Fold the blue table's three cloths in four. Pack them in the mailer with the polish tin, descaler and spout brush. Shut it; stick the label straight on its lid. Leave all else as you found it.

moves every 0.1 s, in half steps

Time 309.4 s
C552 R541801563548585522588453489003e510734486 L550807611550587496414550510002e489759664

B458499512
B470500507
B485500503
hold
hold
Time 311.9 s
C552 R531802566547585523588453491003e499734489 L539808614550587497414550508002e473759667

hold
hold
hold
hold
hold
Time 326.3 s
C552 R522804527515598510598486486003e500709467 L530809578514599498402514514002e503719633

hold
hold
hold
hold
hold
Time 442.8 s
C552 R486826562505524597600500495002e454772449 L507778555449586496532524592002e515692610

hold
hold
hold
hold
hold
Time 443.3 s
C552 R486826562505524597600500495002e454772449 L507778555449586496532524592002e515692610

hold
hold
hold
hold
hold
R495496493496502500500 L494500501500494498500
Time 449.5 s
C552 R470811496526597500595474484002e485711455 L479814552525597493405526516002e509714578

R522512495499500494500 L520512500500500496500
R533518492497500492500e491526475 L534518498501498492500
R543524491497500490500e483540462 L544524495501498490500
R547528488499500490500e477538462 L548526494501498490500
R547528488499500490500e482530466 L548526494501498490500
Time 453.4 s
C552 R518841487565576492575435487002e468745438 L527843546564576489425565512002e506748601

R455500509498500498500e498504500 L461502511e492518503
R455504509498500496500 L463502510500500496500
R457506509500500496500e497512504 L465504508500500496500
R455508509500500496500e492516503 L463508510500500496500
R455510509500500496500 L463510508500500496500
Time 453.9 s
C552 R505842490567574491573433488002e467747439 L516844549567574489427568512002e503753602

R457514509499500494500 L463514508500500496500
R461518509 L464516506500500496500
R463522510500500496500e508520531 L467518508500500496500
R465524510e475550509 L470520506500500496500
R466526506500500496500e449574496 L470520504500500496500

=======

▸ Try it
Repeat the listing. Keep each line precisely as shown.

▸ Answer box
Fold the blue table's three cloths in four. Pack them in the mailer with the polish tin, descaler and spout brush. Shut it; stick the label straight on its lid. Leave all else as you found it.

moves every 0.1 s, in half steps

Time 309.4 s
C552 R541801563548585522588453489003e510734486 L550807611550587496414550510002e489759664

B458499512
B470500507
B485500503
hold
hold
Time 311.9 s
C552 R531802566547585523588453491003e499734489 L539808614550587497414550508002e473759667

hold
hold
hold
hold
hold
Time 326.3 s
C552 R522804527515598510598486486003e500709467 L530809578514599498402514514002e503719633

hold
hold
hold
hold
hold
Time 442.8 s
C552 R486826562505524597600500495002e454772449 L507778555449586496532524592002e515692610

hold
hold
hold
hold
hold
Time 443.3 s
C552 R486826562505524597600500495002e454772449 L507778555449586496532524592002e515692610

hold
hold
hold
hold
hold
R495496493496502500500 L494500501500494498500
Time 449.5 s
C552 R470811496526597500595474484002e485711455 L479814552525597493405526516002e509714578

R522512495499500494500 L520512500500500496500
R533518492497500492500e491526475 L534518498501498492500
R543524491497500490500e483540462 L544524495501498490500
R547528488499500490500e477538462 L548526494501498490500
R547528488499500490500e482530466 L548526494501498490500
Time 453.4 s
C552 R518841487565576492575435487002e468745438 L527843546564576489425565512002e506748601

R455500509498500498500e498504500 L461502511e492518503
R455504509498500496500 L463502510500500496500
R457506509500500496500e497512504 L465504508500500496500
R455508509500500496500e492516503 L463508510500500496500
R455510509500500496500 L463510508500500496500
Time 453.9 s
C552 R505842490567574491573433488002e467747439 L516844549567574489427568512002e503753602

R457514509499500494500 L463514508500500496500
R461518509 L464516506500500496500
R463522510500500496500e508520531 L467518508500500496500
R465524510e475550509 L470520506500500496500
R466526506500500496500e449574496 L470520504500500496500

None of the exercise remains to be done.